Individual human genomes are diploid in nature, with half of the homologous chromosomes derived from each parent. The context in which variations occur on each individual chromosome has profound effects on the action and clinical importance of the genes on it, but this “haplotype” information has been mostly ignored in genomics research to date. A wealth of new data released from the Personal Genome Project via a new Data Note helps fill this gap by releasing the largest set of high coverage whole human genome assemblies with experimentally determined haplotypes to date.
Open data is a critical component of the scientific method, but genomes are both identifiable and predictive. As a result, most studies choose to withhold data from participants and restrict access to researchers, hampering the connections and sample sizes needed for precision medicine to work (see our previous blog covering this). The Personal Genome Project (PGP) has pioneered using detailed and portable “open consent” procedures to move beyond these restrictions for the greater good, using volunteers willing to donate diverse personal information to become a public resource. Founded by George Church of Harvard Medical School, and spawning a network of regional offshoots such as PGP UK (founded by our editorial board member Stephan Beck), PGP aims to produce a unique resource for humans, providing open access to genes, environments and traits. Starting with George being their first personal genomics volunteer (see #PGP1’s profile here) they now have over 5,000 registered users that have passed the “open consent” procedure and have started updating diverse phenotypic information.

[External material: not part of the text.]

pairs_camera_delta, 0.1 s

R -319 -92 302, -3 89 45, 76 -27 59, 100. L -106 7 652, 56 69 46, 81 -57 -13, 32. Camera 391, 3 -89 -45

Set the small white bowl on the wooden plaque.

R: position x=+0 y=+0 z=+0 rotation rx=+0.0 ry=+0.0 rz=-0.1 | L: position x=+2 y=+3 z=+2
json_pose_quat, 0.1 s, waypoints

Complete Genomics (a subsidiary of our co-publishers BGI), and the PGP today publish a Data Note releasing and describing of over 100 individual whole genome sequences with experimental haplotype phasing. This set of personal genomics data was generated using Complete Genomics Long Fragment Read (LFR) technology and represents the largest set of high coverage whole human genome assemblies with comprehensive experimentally determined haplotypes.

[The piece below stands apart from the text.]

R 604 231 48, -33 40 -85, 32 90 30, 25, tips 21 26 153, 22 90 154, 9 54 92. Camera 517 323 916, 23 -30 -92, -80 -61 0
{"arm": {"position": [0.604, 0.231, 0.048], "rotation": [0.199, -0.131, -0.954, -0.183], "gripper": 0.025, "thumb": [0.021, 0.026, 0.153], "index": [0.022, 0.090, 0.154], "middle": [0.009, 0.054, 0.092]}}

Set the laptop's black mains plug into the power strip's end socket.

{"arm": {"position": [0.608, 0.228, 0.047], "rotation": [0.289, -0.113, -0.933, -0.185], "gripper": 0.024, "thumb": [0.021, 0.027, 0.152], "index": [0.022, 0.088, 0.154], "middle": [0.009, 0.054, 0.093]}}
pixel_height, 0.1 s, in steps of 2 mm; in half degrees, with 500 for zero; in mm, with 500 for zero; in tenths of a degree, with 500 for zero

“The vast majority of genomic data that has been generated to date is without experimentally derived haplotypes” explained Dr. Brock Peters, Senior Director of Research and project leader for Complete Genomics. “This represents a very unique set of data that is freely available for anyone to use through open access data publication.” A total of 184 individuals, recruited by the PGP, took part in the project. Each individual consented to have their identity, their genome, and their phenotype data made freely and publicly available. Blood samples were collected by the PGP team and sent to Complete Genomics for DNA isolation, LFR library generation, and whole genome sequencing. Currently 114 genome assemblies are available with the remaining 70 expected to be released in the coming few months after the sign off of the donors.
“In 2011, we made freely available a set of 69 whole human genome sequence assemblies which quickly became a highly utilized resource and benchmark for the genetics community,” stated Dr. Radoje Drmanac, CSO of Complete Genomics. “We are proud to continue the tradition by releasing this set of experimentally haplotyped whole human genome sequence assemblies. This represents the largest and most accurate set of human haplotypes currently available.” The terabytes of sequencing data and detailed phenotypic information is available from dbGap (phs000905.v1.p1), the PGP website and the GigaScience GigaDB repository (doi:10.5524/100242).

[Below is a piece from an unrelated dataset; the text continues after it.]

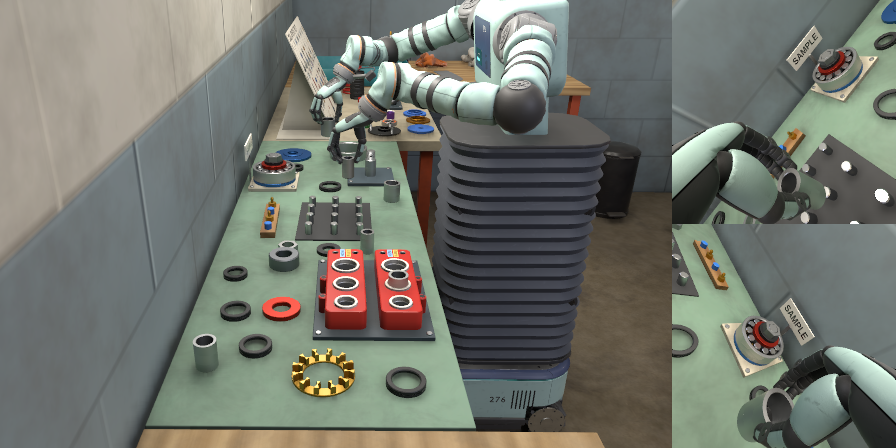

“Combining Complete Genomics’ advanced WGS with the PGP’s informed consent policy which allows for unrestricted access and GigaScience’s open access data publication method enables the full release of a large data set with exceptional scientific value. We expect it will be used by many researchers around the world”, explained Dr. Church.
The technology used to generate this dataset, LFR, was previously described by Complete Genomics in a 2012 Nature publication. In our new publication LFR was again shown to be highly accurate and complete. Each sample was sequenced to 100X coverage allowing for the detection of most variants with high confidence. This allowed for over 98% of heterozygous variants to be placed into long contigs approaching 1 Mb in length. On average, over 85% of haplotypes contained no errors with the majority of the remaining 15% having only a single phasing error.
We encourage use of this data by the academic community and beyond, as George Church says in the above video, empowering the credential less out-of-the-box thinkers who usually would not get access to this type of data. On top of the high quality of this phased data, the large number and politics free and open nature of these datasets will make them a priceless reference in enabling genome-driven precision medicine to succeed.